= Grace Keagy =

American actress

Grace Keagy (née Stambaugh; December 16, 1921 - October 4, 2009) was an American actress, best known for her work on the stage in character roles. She is best known for her Drama Desk Award-nominated performance as "Rosa" in the original 1979 production of Joseph Stein and Alan Jay Lerner's Carmelina.

==Career==

Grace Stambaugh was born in Youngstown, Ohio, and ultimately settled in Minneapolis where she taught voice and piano between 1964 and 1968. She made her first professional stage appearance in 1967 as Dame Margery in Thomas Dekker's The Shoemaker's Holiday at the Guthrie Theater after which she became active in regional theatre productions.

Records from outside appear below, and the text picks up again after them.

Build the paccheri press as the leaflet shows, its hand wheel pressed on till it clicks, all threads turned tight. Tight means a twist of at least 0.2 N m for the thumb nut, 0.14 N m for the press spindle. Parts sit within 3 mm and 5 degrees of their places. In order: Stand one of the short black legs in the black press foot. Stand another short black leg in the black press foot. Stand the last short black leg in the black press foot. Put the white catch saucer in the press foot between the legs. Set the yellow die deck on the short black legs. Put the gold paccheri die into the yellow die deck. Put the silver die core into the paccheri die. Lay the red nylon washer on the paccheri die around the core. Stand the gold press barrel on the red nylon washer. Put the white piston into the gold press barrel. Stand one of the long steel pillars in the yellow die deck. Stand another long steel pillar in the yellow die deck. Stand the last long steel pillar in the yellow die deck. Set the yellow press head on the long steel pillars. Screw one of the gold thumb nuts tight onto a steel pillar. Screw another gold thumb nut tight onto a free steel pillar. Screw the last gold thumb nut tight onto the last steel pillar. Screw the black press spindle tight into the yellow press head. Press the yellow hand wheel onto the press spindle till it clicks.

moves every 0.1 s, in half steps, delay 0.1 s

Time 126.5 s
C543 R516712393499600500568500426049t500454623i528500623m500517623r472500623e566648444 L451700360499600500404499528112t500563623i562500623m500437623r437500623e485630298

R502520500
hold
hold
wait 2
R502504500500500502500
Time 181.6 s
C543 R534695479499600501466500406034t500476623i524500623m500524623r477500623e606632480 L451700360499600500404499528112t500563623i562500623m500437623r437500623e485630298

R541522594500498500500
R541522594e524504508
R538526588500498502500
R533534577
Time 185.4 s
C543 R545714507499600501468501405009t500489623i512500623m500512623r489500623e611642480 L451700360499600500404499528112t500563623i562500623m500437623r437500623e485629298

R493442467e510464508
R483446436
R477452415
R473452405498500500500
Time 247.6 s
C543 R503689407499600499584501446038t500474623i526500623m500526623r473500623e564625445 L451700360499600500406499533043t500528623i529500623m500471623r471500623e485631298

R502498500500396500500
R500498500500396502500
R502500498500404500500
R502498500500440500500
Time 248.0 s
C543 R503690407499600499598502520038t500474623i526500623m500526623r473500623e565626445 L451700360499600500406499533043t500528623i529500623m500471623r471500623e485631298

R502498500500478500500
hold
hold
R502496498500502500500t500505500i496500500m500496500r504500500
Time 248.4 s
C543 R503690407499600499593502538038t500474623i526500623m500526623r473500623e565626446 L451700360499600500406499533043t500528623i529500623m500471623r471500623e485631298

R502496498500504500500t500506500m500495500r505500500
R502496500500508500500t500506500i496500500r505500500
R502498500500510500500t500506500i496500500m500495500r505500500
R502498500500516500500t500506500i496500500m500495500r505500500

She made her Broadway theatre debut in 1975 as Queen Isabella of Bavaria in the original production of Larry Grossman and lyrics by Hal Hackady's Goodtime Charley.

In 1979, she returned to Broadway in January to portray several smaller roles in the original production of Jerry Herman's The Grand Tour. After the show closed in March, she went into rehearsals for Carmelina which premiered on April 8, 1979, at the St. James Theatre. Although the show ran for only a few weeks, Keagy garnered high praise from critics for her performance and earned a Drama Desk Award nomination. She almost immediately joined the original cast of Richard Rodgers's musical version I Remember Mama, replacing Dolores Wilson as Aunt Jenny. After that show closed in September, she spent the following year touring the United States as Aunt Eller in Oklahoma!.

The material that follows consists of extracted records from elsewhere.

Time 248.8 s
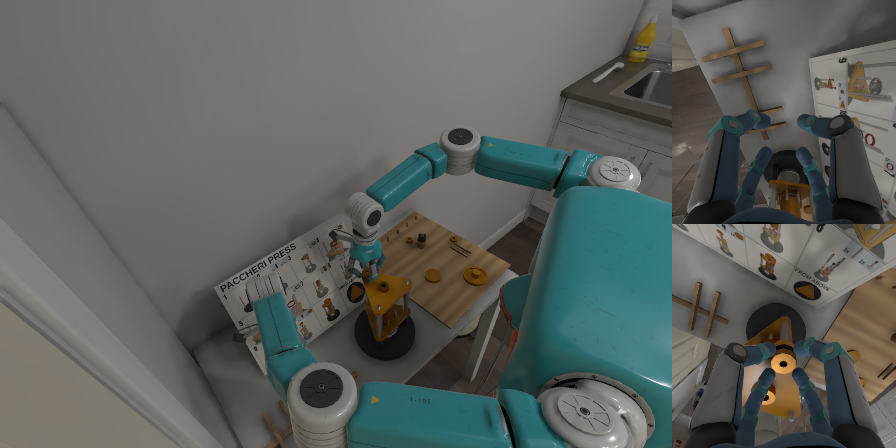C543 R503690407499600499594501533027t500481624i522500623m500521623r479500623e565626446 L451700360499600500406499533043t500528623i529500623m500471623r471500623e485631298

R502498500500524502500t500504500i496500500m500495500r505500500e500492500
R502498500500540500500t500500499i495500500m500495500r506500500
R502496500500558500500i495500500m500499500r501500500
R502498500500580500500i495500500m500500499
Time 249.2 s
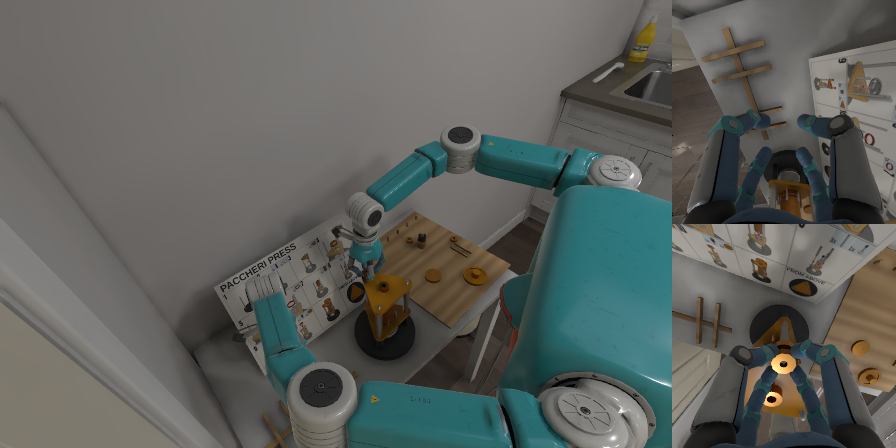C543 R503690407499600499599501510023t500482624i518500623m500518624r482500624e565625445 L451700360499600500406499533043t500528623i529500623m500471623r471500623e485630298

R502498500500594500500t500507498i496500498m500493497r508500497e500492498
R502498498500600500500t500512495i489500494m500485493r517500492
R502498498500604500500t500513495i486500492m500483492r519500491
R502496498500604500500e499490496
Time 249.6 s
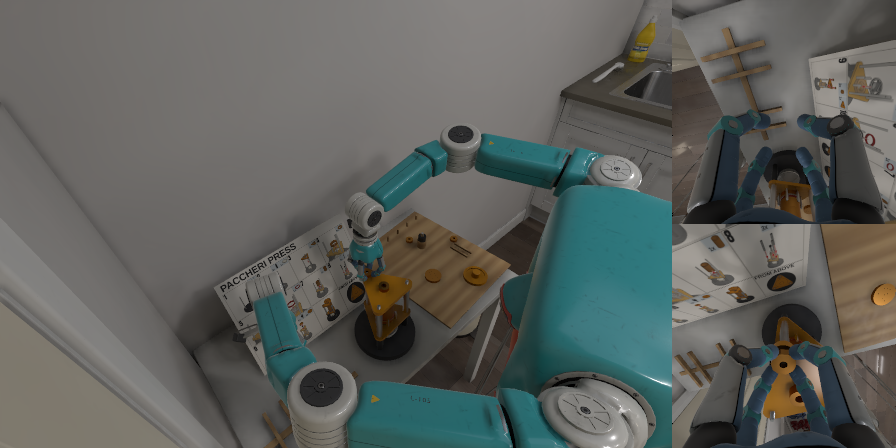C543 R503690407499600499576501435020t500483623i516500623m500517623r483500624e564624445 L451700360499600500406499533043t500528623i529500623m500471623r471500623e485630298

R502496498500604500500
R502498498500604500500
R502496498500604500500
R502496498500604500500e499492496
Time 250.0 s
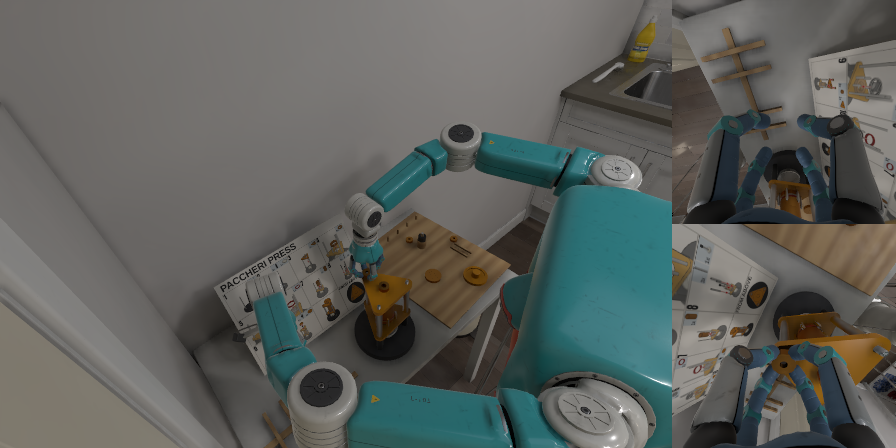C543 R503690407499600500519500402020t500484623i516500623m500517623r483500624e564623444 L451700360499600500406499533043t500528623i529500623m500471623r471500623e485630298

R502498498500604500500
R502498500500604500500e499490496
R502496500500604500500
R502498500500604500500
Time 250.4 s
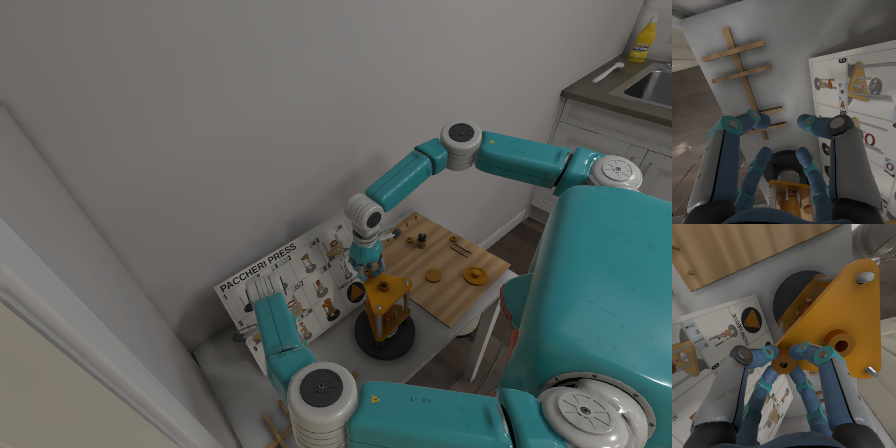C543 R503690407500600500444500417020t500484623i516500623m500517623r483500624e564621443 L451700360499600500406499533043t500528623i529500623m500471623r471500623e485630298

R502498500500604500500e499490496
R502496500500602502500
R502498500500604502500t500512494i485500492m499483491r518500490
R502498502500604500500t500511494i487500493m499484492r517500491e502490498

Keagy remained active in theatre during the early 1980s, returning to Broadway for the original productions of Tom Savage's Musical Chairs (1980) and John Kander and Fred Ebb's Woman of the Year (1983).

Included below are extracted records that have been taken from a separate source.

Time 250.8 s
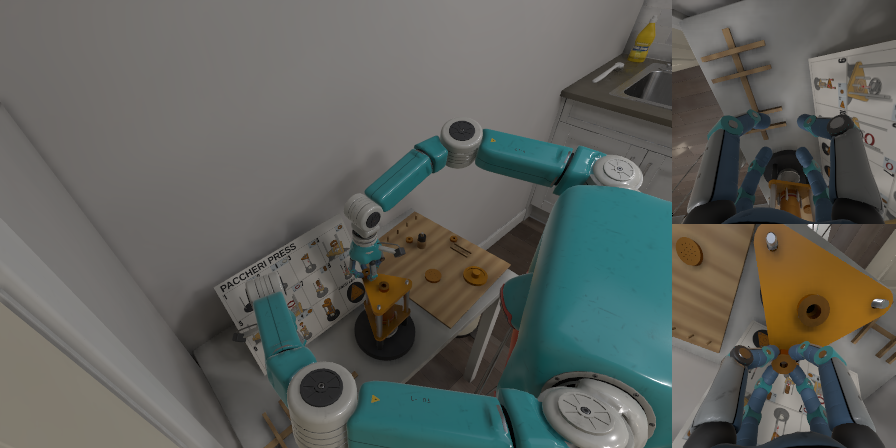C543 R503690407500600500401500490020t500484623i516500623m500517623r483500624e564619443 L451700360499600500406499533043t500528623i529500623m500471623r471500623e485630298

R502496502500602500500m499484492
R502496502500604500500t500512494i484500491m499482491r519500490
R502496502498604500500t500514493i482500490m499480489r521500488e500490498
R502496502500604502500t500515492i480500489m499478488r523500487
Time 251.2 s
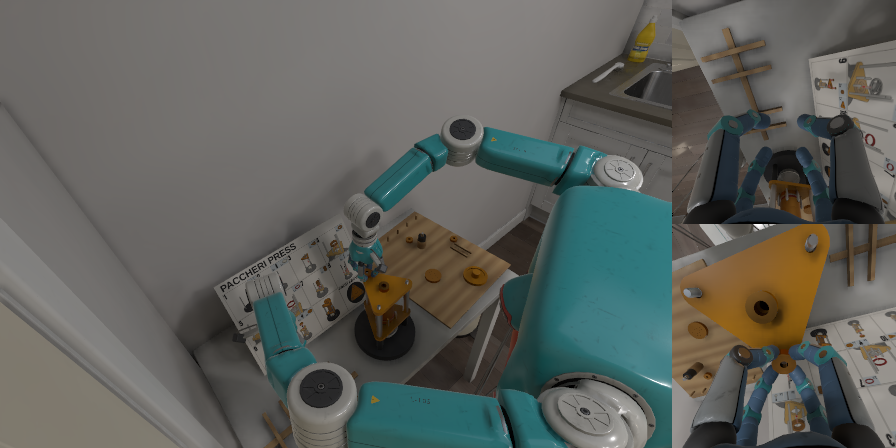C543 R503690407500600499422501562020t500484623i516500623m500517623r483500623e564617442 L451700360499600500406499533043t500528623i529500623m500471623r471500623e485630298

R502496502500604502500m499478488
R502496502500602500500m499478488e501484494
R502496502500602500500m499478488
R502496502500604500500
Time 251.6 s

She made her first television appearance as a guest star on Our Family Honor in 1985, later appearing in Four Eyes and Six Guns (1992), Mrs. Santa Claus (1996) and numerous times on soap operas like As the World Turns, One Life to Live, The Doctors, Ryan's Hope, and Search for Tomorrow.

==Family==
Keagy was predeceased by her husband, Robert B. Keagy, and her brother William Stambaugh. She was survived by five children, twelve grandchildren, and extended family.

==Death==
Keagy died on October 4, 2009, in Rochester, New York, aged 87, from ovarian cancer.